With the continuous development of silicone rubber, people put forward higher and higher requirements on the performance of silicone rubber, so more and more scientific researchers hope to obtain silicone rubber with more excellent performance by a modification means while ensuring the original excellent characteristics of the silicone rubber, and the silicone rubber has excellent performance and a series of defects to be improved urgently, such as poor mechanical properties, easy crystallization at low temperature, poor hydrophilicity and the like, and limits the application range.

In the prior art, methyl vinyl silica gel is used as raw rubber to prepare low-temperature-resistant rubber, but the prepared low-temperature-resistant rubber has poor mechanical property and cannot be compatible with the rubber.

Disclosure of Invention

In order to solve the problems, the invention provides low-temperature-resistant silicone rubber and a preparation process thereof.
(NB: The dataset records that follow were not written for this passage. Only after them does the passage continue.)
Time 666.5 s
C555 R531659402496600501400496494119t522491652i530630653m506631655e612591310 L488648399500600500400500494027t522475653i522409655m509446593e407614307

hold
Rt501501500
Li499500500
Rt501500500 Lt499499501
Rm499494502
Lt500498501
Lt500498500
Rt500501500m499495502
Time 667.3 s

The invention provides low-temperature-resistant silicone rubber which comprises the following components in parts by weight: 80-100 parts of modified methyl vinyl silica gel, 40-50 parts of white carbon black, 5-10 parts of graphene oxide, 3-5 parts of white oil, 1-3 parts of zinc stearate, 10-20 parts of organic peroxide, 1-5 parts of vulcanization aid and 0.5-1 part of composite additive.
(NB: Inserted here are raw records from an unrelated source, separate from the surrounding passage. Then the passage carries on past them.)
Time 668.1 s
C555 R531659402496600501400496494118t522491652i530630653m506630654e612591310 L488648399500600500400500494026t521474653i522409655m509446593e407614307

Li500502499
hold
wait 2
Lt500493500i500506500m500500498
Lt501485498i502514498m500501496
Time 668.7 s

Preferably, the complex additive comprises zinc oxide, 2-mercaptobenzimidazole and dioctyl adipate.

Preferably, the organic peroxide comprises benzoyl peroxide.

Preferably, the vulcanization aid comprises, for example, triallyl cyanurate, triallyl isocyanurate.

Preferably, the preparation method of the modified methyl vinyl silica gel comprises the following steps: mixing the methyl vinyl silica gel, thioglycollic acid and a photocatalyst, and carrying out a mercapto-alkenyl click chemical reaction under the excitation of ultraviolet light to obtain the modified methyl vinyl silica gel.

preferably, the feeding molar ratio of the methyl vinyl silica gel to the thioglycolic acid is 1: 1.5, based on the vinyl group in the methylvinyl silica gel as 1.

Preferably, the preparation method of the low temperature resistant silica gel comprises the following steps: s1, mixing, namely mixing modified methyl vinyl silica gel with zinc stearate, adding a uniformly dispersed graphene oxide organic solution, ultrasonically stirring, evaporating an organic solvent, adding white carbon black, white oil and a composite additive by 3-4 times, performing heat treatment at 60-90 ℃ for 10-30min, vacuumizing, discharging glue after 20-40 min, thinly passing the glue stock through an open rubber mixing mill for 2-4 times, and filtering in a rubber filter to obtain a clean and impurity-free glue stock; s2, remilling, heating to restore the plasticity of the rubber material obtained in the S1, adding organic peroxide and an auxiliary crosslinking agent, thinly passing for 10-15 times, and rolling and discharging; s3, vulcanizing, namely vulcanizing the rubber material obtained in the step S2 by using microwave steam to obtain the low-temperature-resistant rubber.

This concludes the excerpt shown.